Вчера, после того как я написал вам, у меня был сильный прилив крови к голове. С трех часов утра до трех часов дня я без остановки исправлял шесть фолиантов «Человеческой комедии» («Чиновники»), в которые я вставил отрывки, взятые из «Физиологии чиновника», маленькой книги, написанной в спешке, о которой вы ничего не знаете. Эта работа, которая была равносильна написанию за двенадцать часов тома в восьмую долю листа, вызвала приступ. У меня шла кровь из носа со вчерашнего дня до сегодняшнего утра. Но я чувствую себя более облегченным, чем ослабленным этим маленьким естественным кровотечением — благотворным, я не сомневаюсь.
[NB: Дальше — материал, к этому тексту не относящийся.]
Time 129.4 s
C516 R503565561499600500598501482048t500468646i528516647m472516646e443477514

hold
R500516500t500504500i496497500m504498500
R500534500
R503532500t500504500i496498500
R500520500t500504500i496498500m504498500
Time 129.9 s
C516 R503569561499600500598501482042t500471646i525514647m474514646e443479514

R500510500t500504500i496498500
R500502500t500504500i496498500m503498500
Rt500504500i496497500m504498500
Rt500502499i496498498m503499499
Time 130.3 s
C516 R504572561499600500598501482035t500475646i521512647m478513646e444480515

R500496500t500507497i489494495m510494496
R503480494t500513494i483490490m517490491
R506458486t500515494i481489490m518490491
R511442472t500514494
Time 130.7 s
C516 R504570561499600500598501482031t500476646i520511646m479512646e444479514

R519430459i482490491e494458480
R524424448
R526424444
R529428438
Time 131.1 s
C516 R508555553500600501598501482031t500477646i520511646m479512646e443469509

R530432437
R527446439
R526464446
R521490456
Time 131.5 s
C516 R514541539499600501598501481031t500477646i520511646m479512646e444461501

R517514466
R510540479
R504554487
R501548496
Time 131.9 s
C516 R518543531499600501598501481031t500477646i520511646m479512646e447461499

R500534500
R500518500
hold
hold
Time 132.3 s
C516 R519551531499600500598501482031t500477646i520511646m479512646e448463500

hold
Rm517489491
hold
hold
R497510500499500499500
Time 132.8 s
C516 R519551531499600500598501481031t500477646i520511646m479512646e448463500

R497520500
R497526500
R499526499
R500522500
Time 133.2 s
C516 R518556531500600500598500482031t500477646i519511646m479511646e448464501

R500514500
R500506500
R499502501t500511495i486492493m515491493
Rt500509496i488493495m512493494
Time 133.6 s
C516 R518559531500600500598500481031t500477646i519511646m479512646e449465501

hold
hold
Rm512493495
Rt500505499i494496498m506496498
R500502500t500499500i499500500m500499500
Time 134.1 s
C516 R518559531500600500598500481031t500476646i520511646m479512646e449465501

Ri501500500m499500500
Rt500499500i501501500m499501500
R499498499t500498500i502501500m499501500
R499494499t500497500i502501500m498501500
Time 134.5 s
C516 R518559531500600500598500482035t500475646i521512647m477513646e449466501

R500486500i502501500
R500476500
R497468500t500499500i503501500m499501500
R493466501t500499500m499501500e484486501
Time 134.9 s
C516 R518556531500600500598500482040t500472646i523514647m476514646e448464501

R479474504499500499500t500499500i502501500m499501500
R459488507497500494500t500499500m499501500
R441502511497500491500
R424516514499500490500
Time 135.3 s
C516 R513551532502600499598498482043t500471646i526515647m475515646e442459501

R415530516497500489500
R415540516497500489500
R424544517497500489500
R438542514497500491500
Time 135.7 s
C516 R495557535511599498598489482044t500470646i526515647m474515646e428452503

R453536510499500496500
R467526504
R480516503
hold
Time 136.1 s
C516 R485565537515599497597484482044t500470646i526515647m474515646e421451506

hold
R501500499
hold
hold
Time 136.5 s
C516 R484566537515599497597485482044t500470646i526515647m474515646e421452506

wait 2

Я ходил за корректурами того, что я до сих пор сделал по «Мелким буржуа». Типография находится рядом с Сен-Жермен-де-Пре; мне пришла мысль войти в церковь, где красят купол, и я молился за вас и вашего дорогого ребенка у алтаря Девы. Слезы навернулись мне на глаза, когда я просил Бога сохранить вас обеих в жизни и здравии. Моя мысль устремилась даже к Неве. Возможно, возвращаясь с тех высот, я принес с собой отблеск того идеального трона, перед которым мы преклоняем колени. С каким рвением, каким пылом, каким самоотречением я чувствую себя связанным с вами навсегда — «на время и на вечность», как говорят набожные люди.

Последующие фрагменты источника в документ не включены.